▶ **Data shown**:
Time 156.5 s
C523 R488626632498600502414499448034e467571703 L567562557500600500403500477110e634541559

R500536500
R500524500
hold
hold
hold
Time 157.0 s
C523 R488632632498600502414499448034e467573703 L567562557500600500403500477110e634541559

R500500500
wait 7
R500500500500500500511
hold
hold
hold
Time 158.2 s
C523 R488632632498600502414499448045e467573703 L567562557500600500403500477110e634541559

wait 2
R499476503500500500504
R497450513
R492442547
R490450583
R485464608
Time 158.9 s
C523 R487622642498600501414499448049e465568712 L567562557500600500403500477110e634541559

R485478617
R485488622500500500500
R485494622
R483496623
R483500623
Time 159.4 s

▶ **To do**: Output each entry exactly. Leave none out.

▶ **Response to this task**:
Time 156.5 s
C523 R488626632498600502414499448034e467571703 L567562557500600500403500477110e634541559

R500536500
R500524500
hold
hold
hold
Time 157.0 s
C523 R488632632498600502414499448034e467573703 L567562557500600500403500477110e634541559

R500500500
wait 7
R500500500500500500511
hold
hold
hold
Time 158.2 s
C523 R488632632498600502414499448045e467573703 L567562557500600500403500477110e634541559

wait 2
R499476503500500500504
R497450513
R492442547
R490450583
R485464608
Time 158.9 s
C523 R487622642498600501414499448049e465568712 L567562557500600500403500477110e634541559

R485478617
R485488622500500500500
R485494622
R483496623
R483500623
Time 159.4 s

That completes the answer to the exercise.